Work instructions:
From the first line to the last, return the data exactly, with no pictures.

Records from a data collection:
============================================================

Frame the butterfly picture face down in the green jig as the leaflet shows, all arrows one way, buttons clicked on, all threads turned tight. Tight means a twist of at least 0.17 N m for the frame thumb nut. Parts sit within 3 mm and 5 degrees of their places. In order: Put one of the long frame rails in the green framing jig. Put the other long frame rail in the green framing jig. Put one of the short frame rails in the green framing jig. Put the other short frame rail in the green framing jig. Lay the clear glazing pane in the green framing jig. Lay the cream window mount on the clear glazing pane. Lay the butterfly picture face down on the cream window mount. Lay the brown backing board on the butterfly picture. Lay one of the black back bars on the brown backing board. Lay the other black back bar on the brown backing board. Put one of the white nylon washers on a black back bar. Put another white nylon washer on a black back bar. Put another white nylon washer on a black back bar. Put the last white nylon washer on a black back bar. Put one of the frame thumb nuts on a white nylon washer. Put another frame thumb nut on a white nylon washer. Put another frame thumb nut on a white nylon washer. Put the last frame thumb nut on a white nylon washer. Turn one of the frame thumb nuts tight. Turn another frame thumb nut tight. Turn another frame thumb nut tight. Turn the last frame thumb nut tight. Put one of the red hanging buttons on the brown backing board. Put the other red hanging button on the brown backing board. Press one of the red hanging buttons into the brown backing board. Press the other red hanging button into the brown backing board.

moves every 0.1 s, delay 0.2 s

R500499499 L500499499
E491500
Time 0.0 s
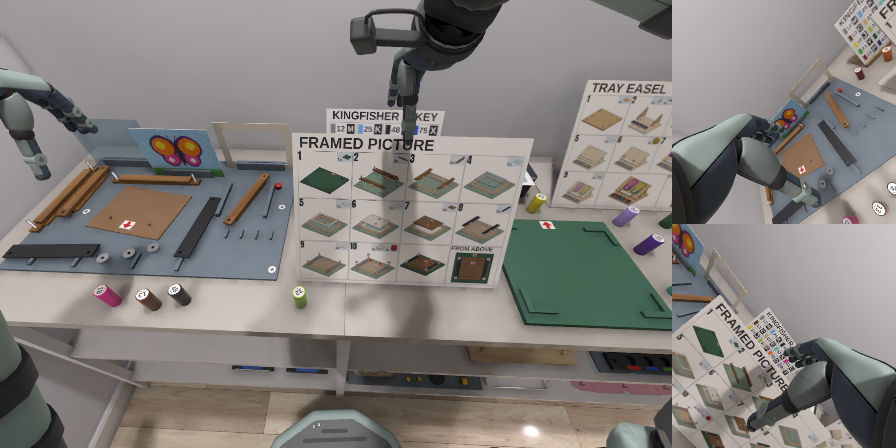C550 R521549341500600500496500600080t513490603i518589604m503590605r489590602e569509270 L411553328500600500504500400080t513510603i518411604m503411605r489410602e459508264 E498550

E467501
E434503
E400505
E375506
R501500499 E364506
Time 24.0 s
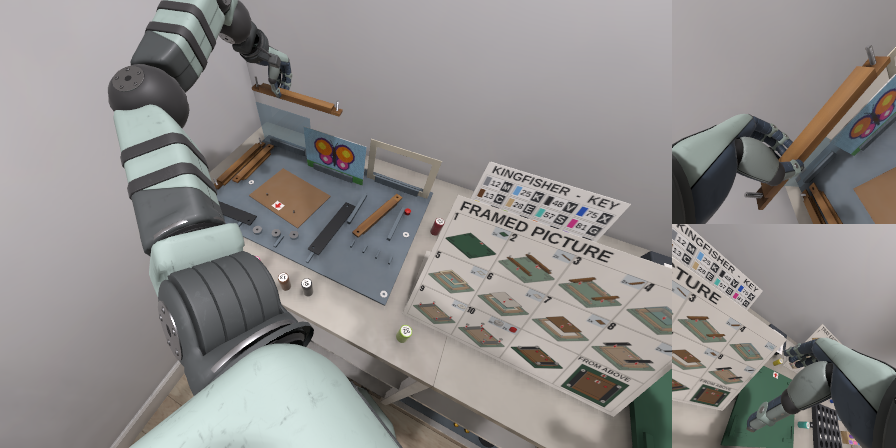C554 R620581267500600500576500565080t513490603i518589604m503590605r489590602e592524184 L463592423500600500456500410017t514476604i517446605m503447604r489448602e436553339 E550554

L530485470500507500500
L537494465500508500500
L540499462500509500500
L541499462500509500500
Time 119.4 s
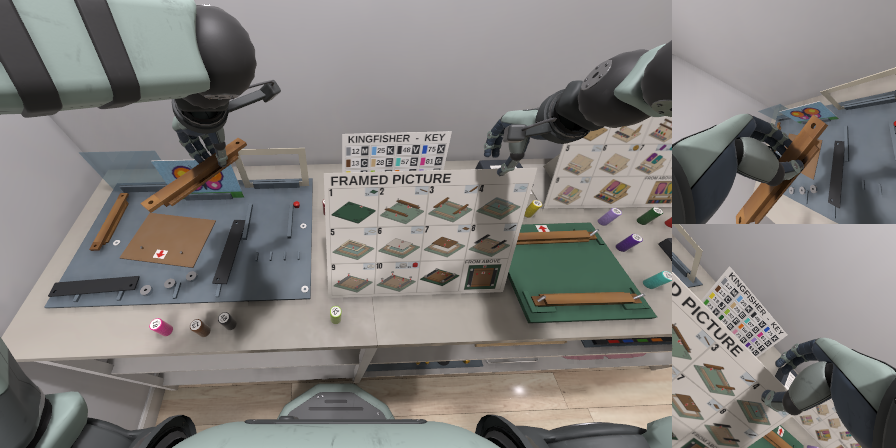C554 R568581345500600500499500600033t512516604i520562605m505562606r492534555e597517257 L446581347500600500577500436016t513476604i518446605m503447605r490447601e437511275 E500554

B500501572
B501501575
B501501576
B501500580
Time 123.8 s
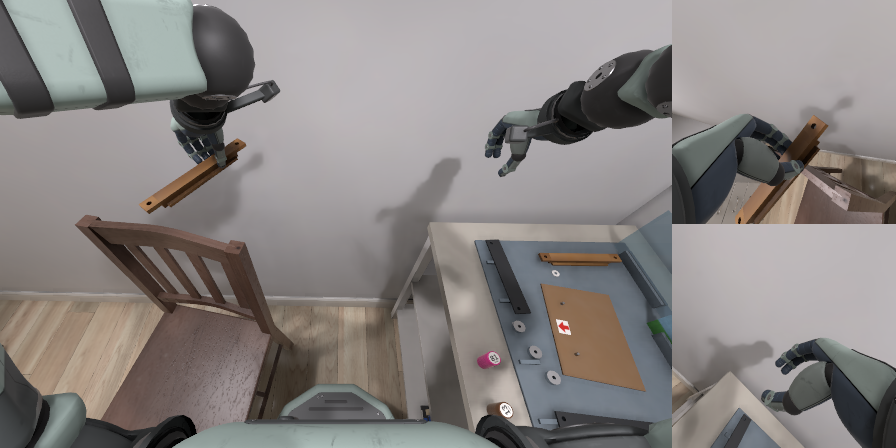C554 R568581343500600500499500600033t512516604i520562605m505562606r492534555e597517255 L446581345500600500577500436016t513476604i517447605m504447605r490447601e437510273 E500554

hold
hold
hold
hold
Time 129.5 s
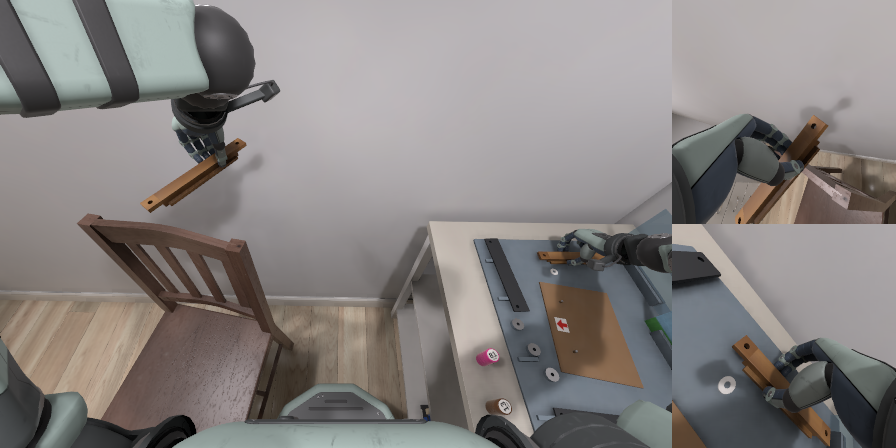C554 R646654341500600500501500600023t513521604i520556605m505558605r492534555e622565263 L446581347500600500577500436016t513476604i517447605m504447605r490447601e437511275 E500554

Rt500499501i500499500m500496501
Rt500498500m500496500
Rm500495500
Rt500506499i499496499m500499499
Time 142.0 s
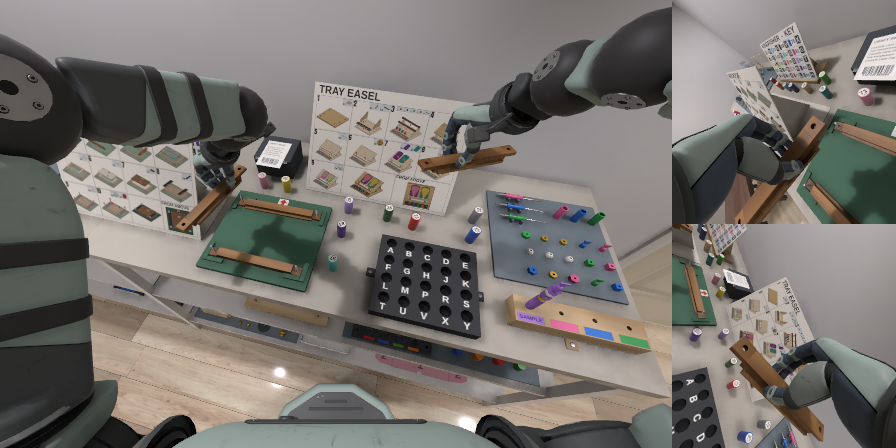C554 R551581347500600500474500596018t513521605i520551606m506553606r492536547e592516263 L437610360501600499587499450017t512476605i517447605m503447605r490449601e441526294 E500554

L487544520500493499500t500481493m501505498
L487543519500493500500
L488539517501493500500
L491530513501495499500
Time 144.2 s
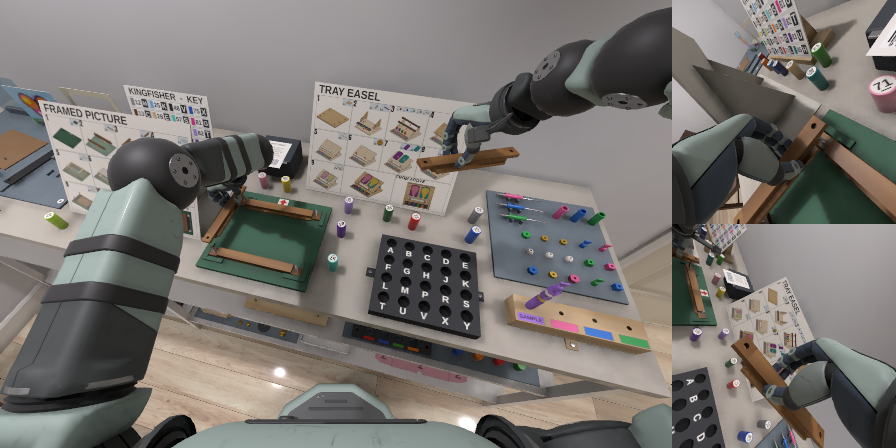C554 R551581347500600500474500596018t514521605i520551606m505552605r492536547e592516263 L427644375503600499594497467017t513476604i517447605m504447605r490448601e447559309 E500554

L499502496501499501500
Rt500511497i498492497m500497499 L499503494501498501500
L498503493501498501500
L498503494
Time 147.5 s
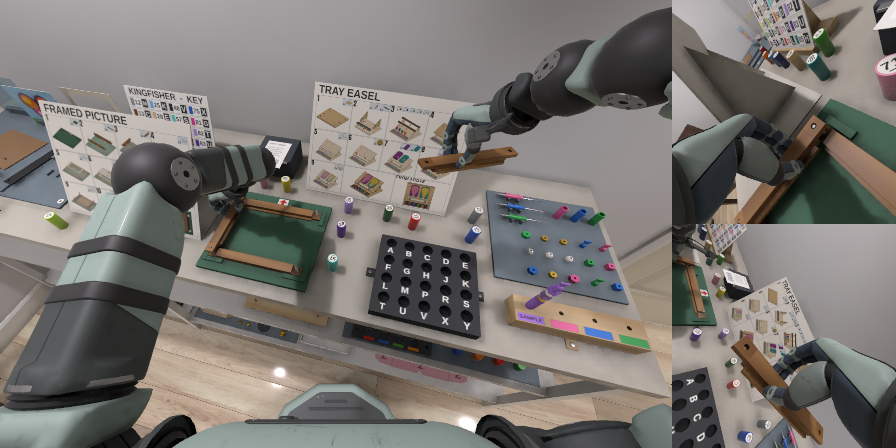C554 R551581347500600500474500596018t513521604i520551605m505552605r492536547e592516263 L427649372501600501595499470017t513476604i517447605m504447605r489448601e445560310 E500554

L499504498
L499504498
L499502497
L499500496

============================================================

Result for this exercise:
Frame the butterfly picture face down in the green jig as the leaflet shows, all arrows one way, buttons clicked on, all threads turned tight. Tight means a twist of at least 0.17 N m for the frame thumb nut. Parts sit within 3 mm and 5 degrees of their places. In order: Put one of the long frame rails in the green framing jig. Put the other long frame rail in the green framing jig. Put one of the short frame rails in the green framing jig. Put the other short frame rail in the green framing jig. Lay the clear glazing pane in the green framing jig. Lay the cream window mount on the clear glazing pane. Lay the butterfly picture face down on the cream window mount. Lay the brown backing board on the butterfly picture. Lay one of the black back bars on the brown backing board. Lay the other black back bar on the brown backing board. Put one of the white nylon washers on a black back bar. Put another white nylon washer on a black back bar. Put another white nylon washer on a black back bar. Put the last white nylon washer on a black back bar. Put one of the frame thumb nuts on a white nylon washer. Put another frame thumb nut on a white nylon washer. Put another frame thumb nut on a white nylon washer. Put the last frame thumb nut on a white nylon washer. Turn one of the frame thumb nuts tight. Turn another frame thumb nut tight. Turn another frame thumb nut tight. Turn the last frame thumb nut tight. Put one of the red hanging buttons on the brown backing board. Put the other red hanging button on the brown backing board. Press one of the red hanging buttons into the brown backing board. Press the other red hanging button into the brown backing board.

moves every 0.1 s, delay 0.2 s

R500499499 L500499499
E491500
Time 0.0 s
C550 R521549341500600500496500600080t513490603i518589604m503590605r489590602e569509270 L411553328500600500504500400080t513510603i518411604m503411605r489410602e459508264 E498550

E467501
E434503
E400505
E375506
R501500499 E364506
Time 24.0 s
C554 R620581267500600500576500565080t513490603i518589604m503590605r489590602e592524184 L463592423500600500456500410017t514476604i517446605m503447604r489448602e436553339 E550554

L530485470500507500500
L537494465500508500500
L540499462500509500500
L541499462500509500500
Time 119.4 s
C554 R568581345500600500499500600033t512516604i520562605m505562606r492534555e597517257 L446581347500600500577500436016t513476604i518446605m503447605r490447601e437511275 E500554

B500501572
B501501575
B501501576
B501500580
Time 123.8 s
C554 R568581343500600500499500600033t512516604i520562605m505562606r492534555e597517255 L446581345500600500577500436016t513476604i517447605m504447605r490447601e437510273 E500554

hold
hold
hold
hold
Time 129.5 s
C554 R646654341500600500501500600023t513521604i520556605m505558605r492534555e622565263 L446581347500600500577500436016t513476604i517447605m504447605r490447601e437511275 E500554

Rt500499501i500499500m500496501
Rt500498500m500496500
Rm500495500
Rt500506499i499496499m500499499
Time 142.0 s
C554 R551581347500600500474500596018t513521605i520551606m506553606r492536547e592516263 L437610360501600499587499450017t512476605i517447605m503447605r490449601e441526294 E500554

L487544520500493499500t500481493m501505498
L487543519500493500500
L488539517501493500500
L491530513501495499500
Time 144.2 s
C554 R551581347500600500474500596018t514521605i520551606m505552605r492536547e592516263 L427644375503600499594497467017t513476604i517447605m504447605r490448601e447559309 E500554

L499502496501499501500
Rt500511497i498492497m500497499 L499503494501498501500
L498503493501498501500
L498503494
Time 147.5 s
C554 R551581347500600500474500596018t513521604i520551605m505552605r492536547e592516263 L427649372501600501595499470017t513476604i517447605m504447605r489448601e445560310 E500554

L499504498
L499504498
L499502497
L499500496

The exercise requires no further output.